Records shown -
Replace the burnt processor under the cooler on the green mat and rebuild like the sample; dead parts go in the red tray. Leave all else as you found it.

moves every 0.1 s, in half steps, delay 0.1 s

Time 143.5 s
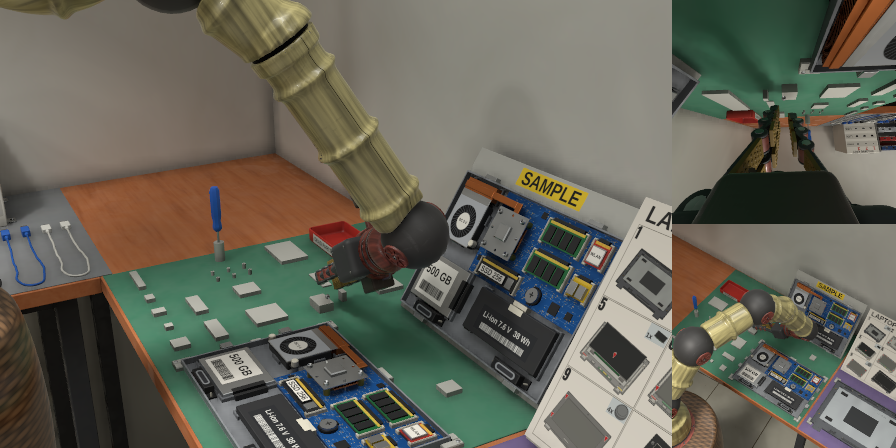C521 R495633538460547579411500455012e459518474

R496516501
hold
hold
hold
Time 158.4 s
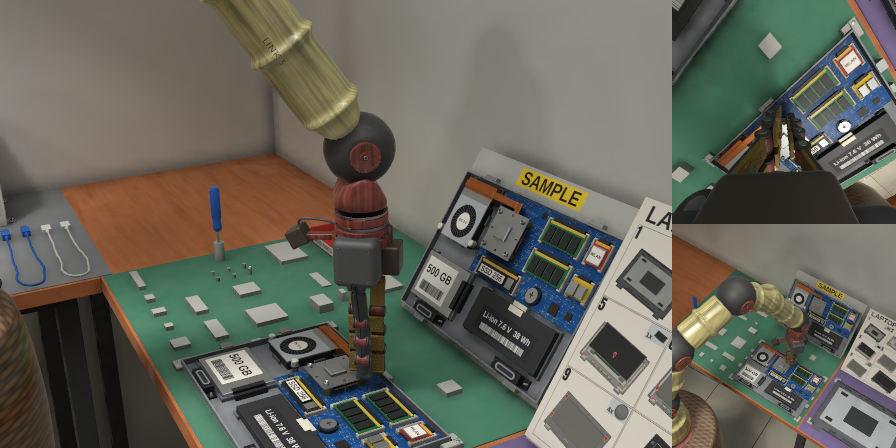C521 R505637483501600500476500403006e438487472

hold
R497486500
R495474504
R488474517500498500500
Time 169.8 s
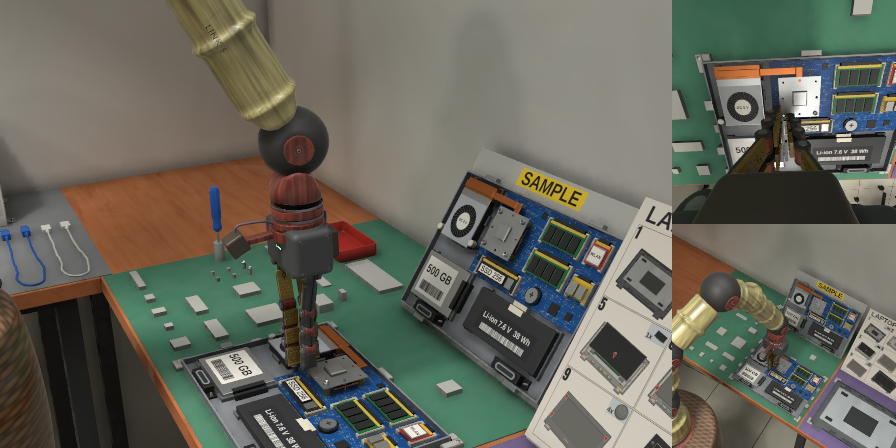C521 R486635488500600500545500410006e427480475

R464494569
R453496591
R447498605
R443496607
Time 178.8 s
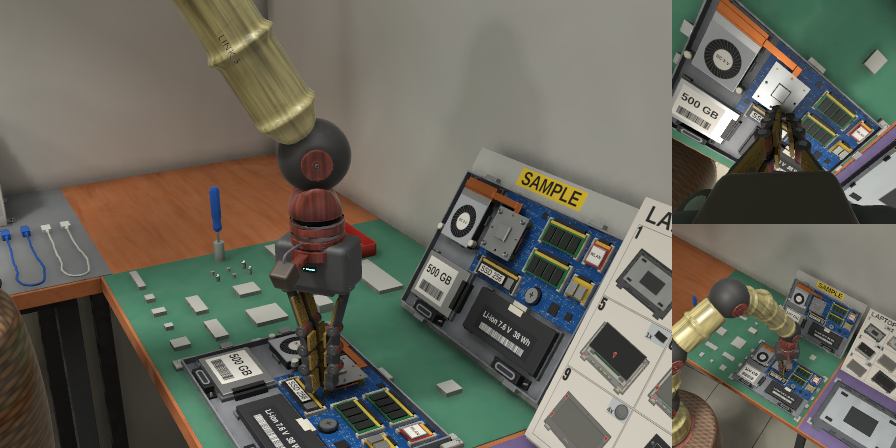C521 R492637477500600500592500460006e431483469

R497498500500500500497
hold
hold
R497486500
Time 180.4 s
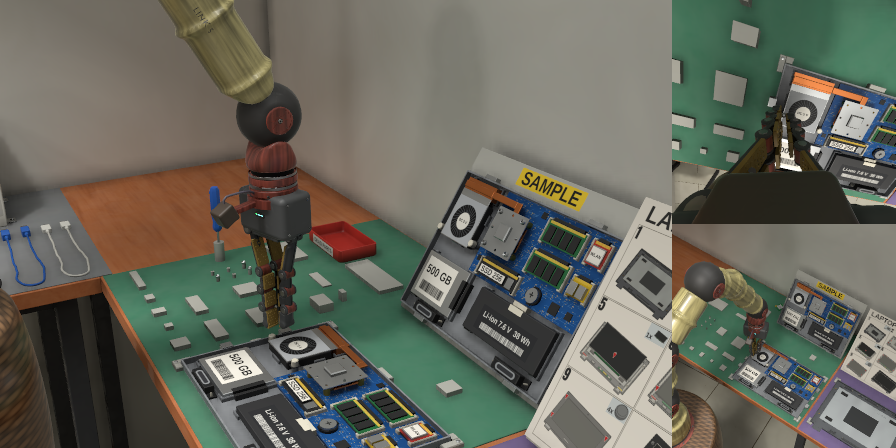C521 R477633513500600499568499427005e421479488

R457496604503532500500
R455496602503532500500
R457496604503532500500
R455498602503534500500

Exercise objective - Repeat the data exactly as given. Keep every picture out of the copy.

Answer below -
Replace the burnt processor under the cooler on the green mat and rebuild like the sample; dead parts go in the red tray. Leave all else as you found it.

moves every 0.1 s, in half steps, delay 0.1 s

Time 143.5 s
C521 R495633538460547579411500455012e459518474

R496516501
hold
hold
hold
Time 158.4 s
C521 R505637483501600500476500403006e438487472

hold
R497486500
R495474504
R488474517500498500500
Time 169.8 s
C521 R486635488500600500545500410006e427480475

R464494569
R453496591
R447498605
R443496607
Time 178.8 s
C521 R492637477500600500592500460006e431483469

R497498500500500500497
hold
hold
R497486500
Time 180.4 s
C521 R477633513500600499568499427005e421479488

R457496604503532500500
R455496602503532500500
R457496604503532500500
R455498602503534500500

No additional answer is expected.